When you’re at 30,000 feet, you can’t just open a window to air things out. The air is recycled, which means that you’re breathing in everyone’s coughs, sneezes, burps and farts for the whole flight. And when someone really lets one rip, it can ruin your day.
Over the weekend, an American Airlines flight landed in Raleigh, North Carolina, but the plane was filled with what smelled like a nasty fart. It was so bad that crew members complained of eye irritation and headaches. The airport’s investigation of the incident blames flatulence as the cause.
The airline has refused to confirm whether farts are to blame, but insists that if such a thing were true, he who smelt it, dealt it.
Hey, parents: when your child brings something in for show and tell, make sure you know what they’re bringing beforehand. You know, just in case. This is especially important if they decide to bring something that is yours rather than theirs. After all, this isn’t the seventies anymore, and not everything needs to be passed around the room.

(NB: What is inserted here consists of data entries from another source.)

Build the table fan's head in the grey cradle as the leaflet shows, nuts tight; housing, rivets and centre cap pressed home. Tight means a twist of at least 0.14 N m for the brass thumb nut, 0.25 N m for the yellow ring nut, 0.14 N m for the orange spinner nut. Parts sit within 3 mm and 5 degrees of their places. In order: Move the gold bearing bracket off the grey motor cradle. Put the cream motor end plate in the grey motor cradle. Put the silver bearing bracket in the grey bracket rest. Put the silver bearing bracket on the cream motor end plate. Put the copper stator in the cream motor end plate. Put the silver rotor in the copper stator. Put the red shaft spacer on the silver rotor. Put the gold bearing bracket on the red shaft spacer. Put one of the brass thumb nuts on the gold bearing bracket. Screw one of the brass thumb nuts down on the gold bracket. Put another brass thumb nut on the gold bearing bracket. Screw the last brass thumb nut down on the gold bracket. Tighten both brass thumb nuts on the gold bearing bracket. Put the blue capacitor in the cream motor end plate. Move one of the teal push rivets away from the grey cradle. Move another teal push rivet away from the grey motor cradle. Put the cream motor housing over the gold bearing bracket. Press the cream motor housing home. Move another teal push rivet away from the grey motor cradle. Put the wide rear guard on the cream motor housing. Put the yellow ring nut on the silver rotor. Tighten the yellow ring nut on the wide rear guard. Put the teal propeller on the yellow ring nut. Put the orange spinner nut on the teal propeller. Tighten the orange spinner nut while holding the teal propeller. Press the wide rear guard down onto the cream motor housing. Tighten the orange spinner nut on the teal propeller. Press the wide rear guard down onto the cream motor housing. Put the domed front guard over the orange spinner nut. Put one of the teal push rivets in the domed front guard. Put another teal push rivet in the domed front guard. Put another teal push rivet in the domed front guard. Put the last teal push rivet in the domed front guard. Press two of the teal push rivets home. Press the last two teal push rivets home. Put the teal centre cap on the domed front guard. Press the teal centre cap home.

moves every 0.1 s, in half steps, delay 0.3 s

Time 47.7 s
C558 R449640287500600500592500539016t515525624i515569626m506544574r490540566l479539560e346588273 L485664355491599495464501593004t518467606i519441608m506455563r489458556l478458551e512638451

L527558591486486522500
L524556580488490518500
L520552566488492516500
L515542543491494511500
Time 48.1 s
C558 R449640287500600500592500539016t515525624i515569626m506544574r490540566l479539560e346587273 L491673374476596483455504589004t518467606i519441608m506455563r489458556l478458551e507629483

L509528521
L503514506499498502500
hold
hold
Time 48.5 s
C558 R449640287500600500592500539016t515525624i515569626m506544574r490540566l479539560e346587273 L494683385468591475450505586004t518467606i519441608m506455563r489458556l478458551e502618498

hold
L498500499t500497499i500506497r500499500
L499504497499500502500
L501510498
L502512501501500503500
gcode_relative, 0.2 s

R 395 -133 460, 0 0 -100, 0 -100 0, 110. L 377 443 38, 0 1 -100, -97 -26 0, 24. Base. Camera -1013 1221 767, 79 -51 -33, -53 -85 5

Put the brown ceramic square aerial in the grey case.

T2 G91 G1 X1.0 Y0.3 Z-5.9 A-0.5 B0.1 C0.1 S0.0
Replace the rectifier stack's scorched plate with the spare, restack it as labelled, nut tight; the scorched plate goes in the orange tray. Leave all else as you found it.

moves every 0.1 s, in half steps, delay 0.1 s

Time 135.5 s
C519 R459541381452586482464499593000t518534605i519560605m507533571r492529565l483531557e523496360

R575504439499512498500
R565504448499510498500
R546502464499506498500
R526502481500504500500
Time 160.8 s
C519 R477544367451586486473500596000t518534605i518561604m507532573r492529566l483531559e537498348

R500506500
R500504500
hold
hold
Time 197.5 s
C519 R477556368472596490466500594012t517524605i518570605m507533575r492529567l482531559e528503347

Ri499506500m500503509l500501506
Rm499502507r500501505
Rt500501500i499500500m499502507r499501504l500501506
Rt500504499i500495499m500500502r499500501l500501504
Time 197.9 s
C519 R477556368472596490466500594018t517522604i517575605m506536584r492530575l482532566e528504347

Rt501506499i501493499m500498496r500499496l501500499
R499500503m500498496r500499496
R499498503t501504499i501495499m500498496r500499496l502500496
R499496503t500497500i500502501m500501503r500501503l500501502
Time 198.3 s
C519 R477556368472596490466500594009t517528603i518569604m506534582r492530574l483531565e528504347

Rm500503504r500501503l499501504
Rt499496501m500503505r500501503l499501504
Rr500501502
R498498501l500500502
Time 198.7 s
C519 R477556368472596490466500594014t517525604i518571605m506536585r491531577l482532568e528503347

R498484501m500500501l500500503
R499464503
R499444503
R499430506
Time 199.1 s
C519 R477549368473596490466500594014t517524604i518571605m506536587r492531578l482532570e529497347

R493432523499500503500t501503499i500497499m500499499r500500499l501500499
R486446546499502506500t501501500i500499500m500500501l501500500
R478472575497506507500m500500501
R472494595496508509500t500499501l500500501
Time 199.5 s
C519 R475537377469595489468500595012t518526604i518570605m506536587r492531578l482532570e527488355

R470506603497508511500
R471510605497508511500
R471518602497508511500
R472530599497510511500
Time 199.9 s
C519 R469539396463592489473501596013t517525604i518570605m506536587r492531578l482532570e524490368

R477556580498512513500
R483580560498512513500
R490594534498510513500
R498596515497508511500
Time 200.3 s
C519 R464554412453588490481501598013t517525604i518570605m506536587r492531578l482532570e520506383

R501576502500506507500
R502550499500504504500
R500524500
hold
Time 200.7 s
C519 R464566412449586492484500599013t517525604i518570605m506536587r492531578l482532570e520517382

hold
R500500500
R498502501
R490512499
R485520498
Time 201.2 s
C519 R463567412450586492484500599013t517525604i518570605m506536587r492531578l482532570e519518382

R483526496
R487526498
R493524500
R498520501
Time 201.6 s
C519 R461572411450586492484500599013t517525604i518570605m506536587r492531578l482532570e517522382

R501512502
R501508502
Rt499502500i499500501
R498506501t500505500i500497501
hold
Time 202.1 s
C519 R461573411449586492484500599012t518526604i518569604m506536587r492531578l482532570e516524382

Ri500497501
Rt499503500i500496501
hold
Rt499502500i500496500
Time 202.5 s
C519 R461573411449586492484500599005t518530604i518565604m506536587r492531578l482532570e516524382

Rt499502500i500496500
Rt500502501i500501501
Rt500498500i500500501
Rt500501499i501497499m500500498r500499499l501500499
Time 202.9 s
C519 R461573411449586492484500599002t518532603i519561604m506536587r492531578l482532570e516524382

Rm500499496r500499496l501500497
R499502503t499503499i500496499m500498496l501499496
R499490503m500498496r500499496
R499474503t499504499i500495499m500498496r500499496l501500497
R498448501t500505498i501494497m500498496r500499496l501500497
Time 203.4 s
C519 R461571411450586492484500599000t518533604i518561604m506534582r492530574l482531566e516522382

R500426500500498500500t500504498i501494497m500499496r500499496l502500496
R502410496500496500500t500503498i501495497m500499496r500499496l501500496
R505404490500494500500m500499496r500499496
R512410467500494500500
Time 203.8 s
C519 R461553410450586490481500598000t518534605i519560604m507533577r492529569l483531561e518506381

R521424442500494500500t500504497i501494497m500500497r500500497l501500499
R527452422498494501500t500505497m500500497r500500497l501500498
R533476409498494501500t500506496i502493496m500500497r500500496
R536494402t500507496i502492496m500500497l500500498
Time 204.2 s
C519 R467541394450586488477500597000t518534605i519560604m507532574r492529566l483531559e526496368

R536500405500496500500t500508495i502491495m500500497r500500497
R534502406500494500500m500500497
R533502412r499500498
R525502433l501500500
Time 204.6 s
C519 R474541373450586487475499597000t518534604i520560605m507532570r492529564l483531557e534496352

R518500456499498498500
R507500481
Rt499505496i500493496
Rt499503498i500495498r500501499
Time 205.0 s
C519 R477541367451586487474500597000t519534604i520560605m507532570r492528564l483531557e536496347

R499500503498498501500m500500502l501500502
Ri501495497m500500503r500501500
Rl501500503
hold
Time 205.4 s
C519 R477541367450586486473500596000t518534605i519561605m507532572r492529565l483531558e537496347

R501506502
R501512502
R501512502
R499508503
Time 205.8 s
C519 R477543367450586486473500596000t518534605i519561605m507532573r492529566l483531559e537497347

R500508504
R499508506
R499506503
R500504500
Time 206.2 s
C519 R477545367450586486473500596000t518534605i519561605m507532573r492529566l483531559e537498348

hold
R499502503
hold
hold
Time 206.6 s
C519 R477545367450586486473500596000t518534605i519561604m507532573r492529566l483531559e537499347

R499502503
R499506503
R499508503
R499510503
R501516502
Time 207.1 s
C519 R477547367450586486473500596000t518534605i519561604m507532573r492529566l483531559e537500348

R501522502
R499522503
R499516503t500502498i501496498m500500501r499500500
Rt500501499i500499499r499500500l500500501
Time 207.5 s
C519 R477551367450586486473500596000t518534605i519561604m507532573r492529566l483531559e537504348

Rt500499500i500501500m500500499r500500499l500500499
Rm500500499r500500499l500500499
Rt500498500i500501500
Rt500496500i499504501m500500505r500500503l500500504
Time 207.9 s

OK, so the U.S. Supreme Court has good news and bad news. Which would you like first?
We’re sorry. You should speak up louder when addressing your computer, especially if you’re at work. We’ll just assume you said, “Good news first.”
The good news is that if you’re a a juvenile delinquent, then you can no longer receive a life sentence for your crimes unless you kill someone … intentionally. So, this is kind of bad news if you’re a parent and lack the stones to “take out” the bad seed you “brought in to this world.” The system won’t do it for you anymore. (That’s not our “bad news,” though.)
The bad news is that you can still be held indefinitely for sex crimes, which are not murder. So, if you’re gonna have sex with your high school girlfriend (assuming you’re in high school or a famous film director), make sure you have her parents’ consent first.
So, keep your hands gloved and your hard drive clean; otherwise, you’re grounded for life.